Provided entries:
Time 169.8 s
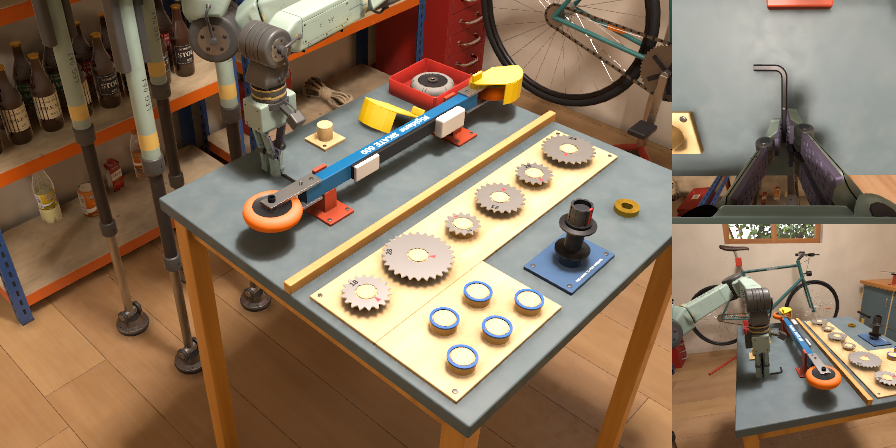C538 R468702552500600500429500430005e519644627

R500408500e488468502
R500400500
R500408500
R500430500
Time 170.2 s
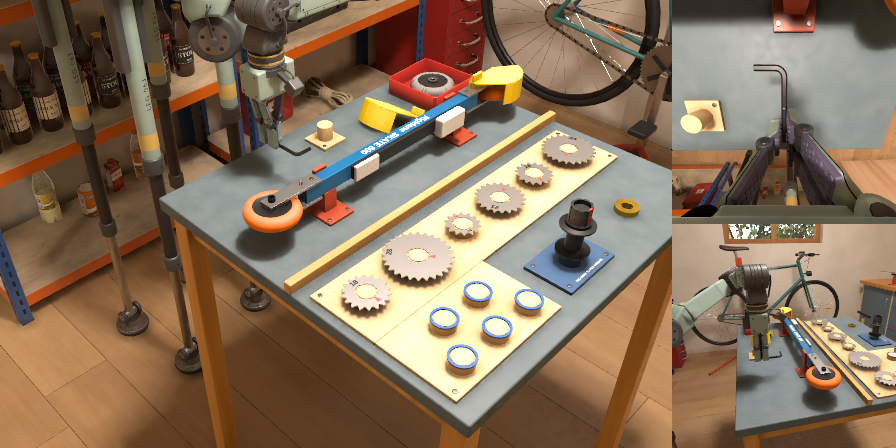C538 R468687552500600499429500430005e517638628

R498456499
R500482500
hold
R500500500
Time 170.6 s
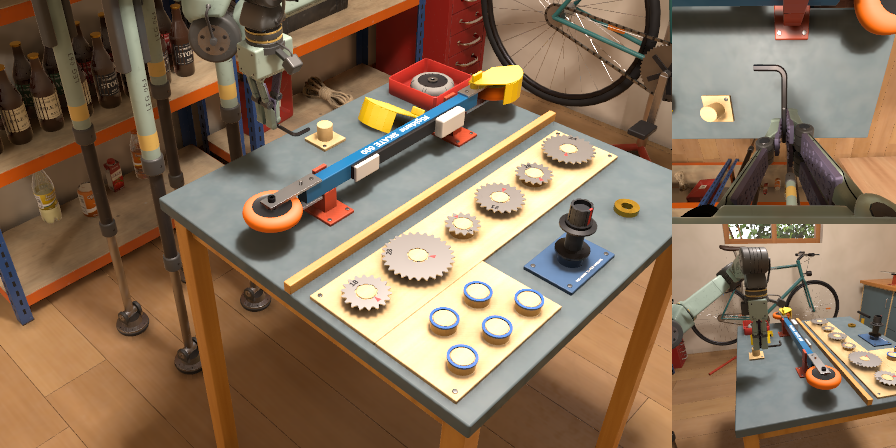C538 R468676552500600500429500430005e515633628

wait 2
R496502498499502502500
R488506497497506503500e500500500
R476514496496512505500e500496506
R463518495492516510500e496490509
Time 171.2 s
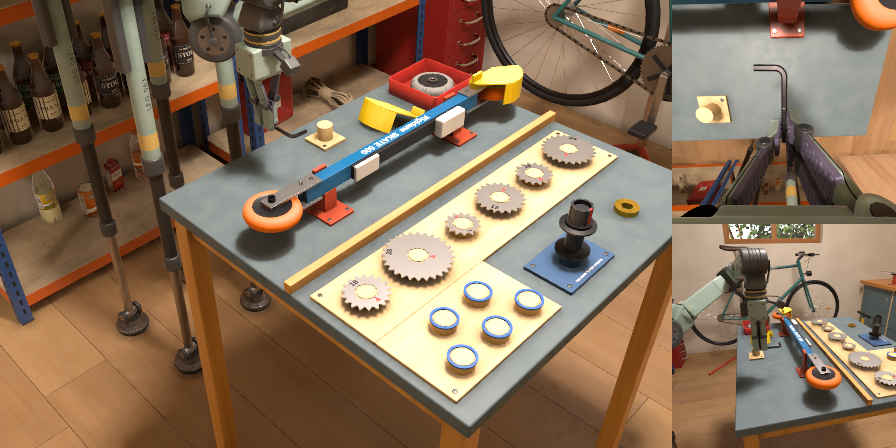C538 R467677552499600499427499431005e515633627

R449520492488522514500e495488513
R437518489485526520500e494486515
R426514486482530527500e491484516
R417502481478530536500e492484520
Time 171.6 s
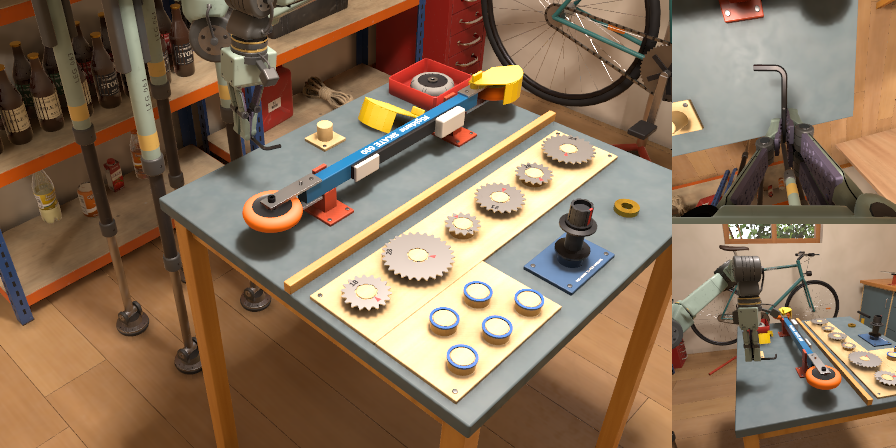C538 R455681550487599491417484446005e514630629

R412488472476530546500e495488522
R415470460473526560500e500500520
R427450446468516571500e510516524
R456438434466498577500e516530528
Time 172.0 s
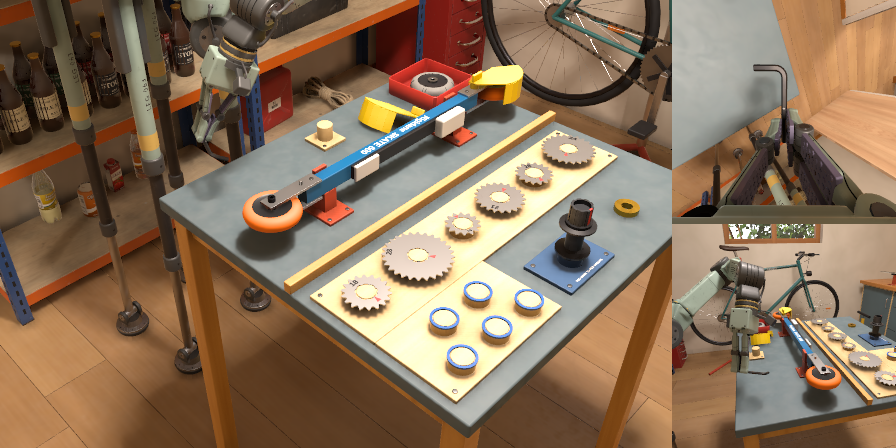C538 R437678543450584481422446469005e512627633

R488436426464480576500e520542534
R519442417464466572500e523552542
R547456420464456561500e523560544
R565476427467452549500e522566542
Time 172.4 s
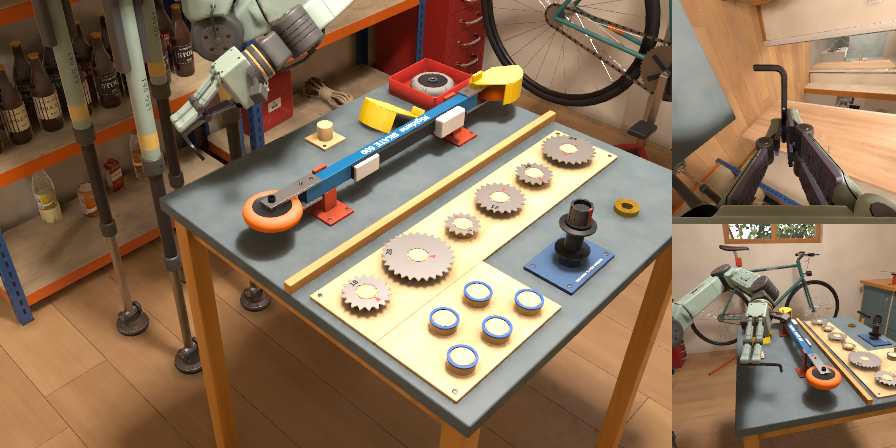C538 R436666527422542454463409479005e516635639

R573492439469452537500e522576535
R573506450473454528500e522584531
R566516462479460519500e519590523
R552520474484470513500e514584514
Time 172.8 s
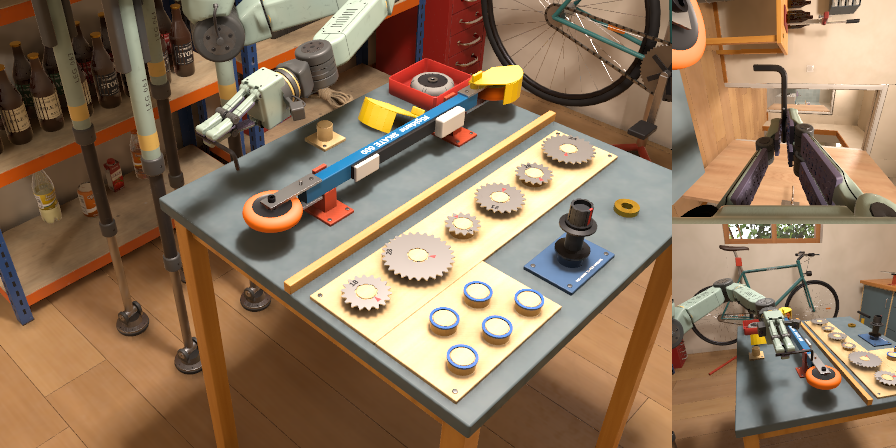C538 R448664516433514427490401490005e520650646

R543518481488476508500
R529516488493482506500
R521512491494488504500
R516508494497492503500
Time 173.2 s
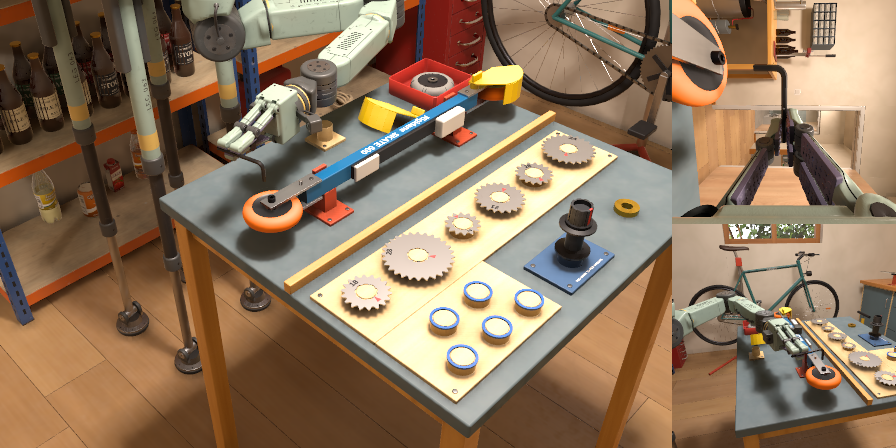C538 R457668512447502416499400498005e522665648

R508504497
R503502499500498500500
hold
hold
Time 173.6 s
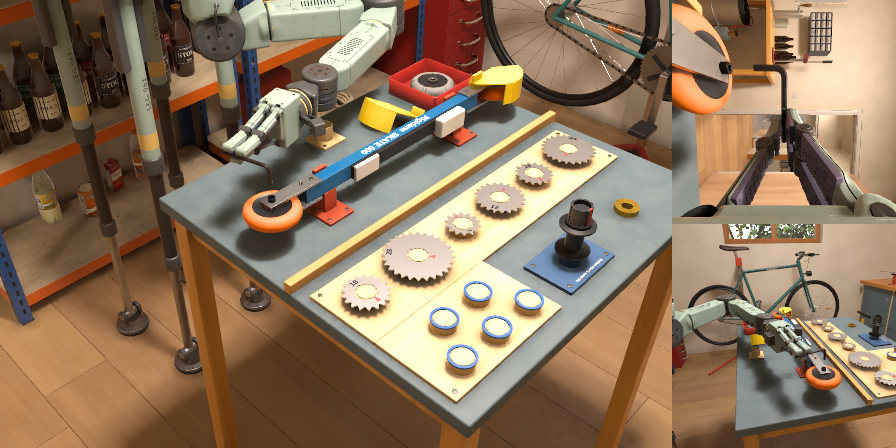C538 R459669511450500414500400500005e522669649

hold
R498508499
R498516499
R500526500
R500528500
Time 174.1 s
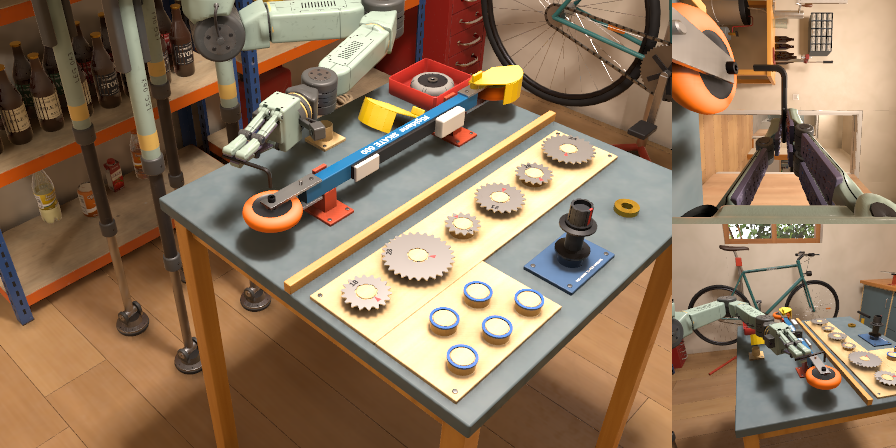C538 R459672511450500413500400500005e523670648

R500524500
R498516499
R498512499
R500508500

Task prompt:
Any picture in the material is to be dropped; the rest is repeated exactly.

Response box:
Time 169.8 s
C538 R468702552500600500429500430005e519644627

R500408500e488468502
R500400500
R500408500
R500430500
Time 170.2 s
C538 R468687552500600499429500430005e517638628

R498456499
R500482500
hold
R500500500
Time 170.6 s
C538 R468676552500600500429500430005e515633628

wait 2
R496502498499502502500
R488506497497506503500e500500500
R476514496496512505500e500496506
R463518495492516510500e496490509
Time 171.2 s
C538 R467677552499600499427499431005e515633627

R449520492488522514500e495488513
R437518489485526520500e494486515
R426514486482530527500e491484516
R417502481478530536500e492484520
Time 171.6 s
C538 R455681550487599491417484446005e514630629

R412488472476530546500e495488522
R415470460473526560500e500500520
R427450446468516571500e510516524
R456438434466498577500e516530528
Time 172.0 s
C538 R437678543450584481422446469005e512627633

R488436426464480576500e520542534
R519442417464466572500e523552542
R547456420464456561500e523560544
R565476427467452549500e522566542
Time 172.4 s
C538 R436666527422542454463409479005e516635639

R573492439469452537500e522576535
R573506450473454528500e522584531
R566516462479460519500e519590523
R552520474484470513500e514584514
Time 172.8 s
C538 R448664516433514427490401490005e520650646

R543518481488476508500
R529516488493482506500
R521512491494488504500
R516508494497492503500
Time 173.2 s
C538 R457668512447502416499400498005e522665648

R508504497
R503502499500498500500
hold
hold
Time 173.6 s
C538 R459669511450500414500400500005e522669649

hold
R498508499
R498516499
R500526500
R500528500
Time 174.1 s
C538 R459672511450500413500400500005e523670648

R500524500
R498516499
R498512499
R500508500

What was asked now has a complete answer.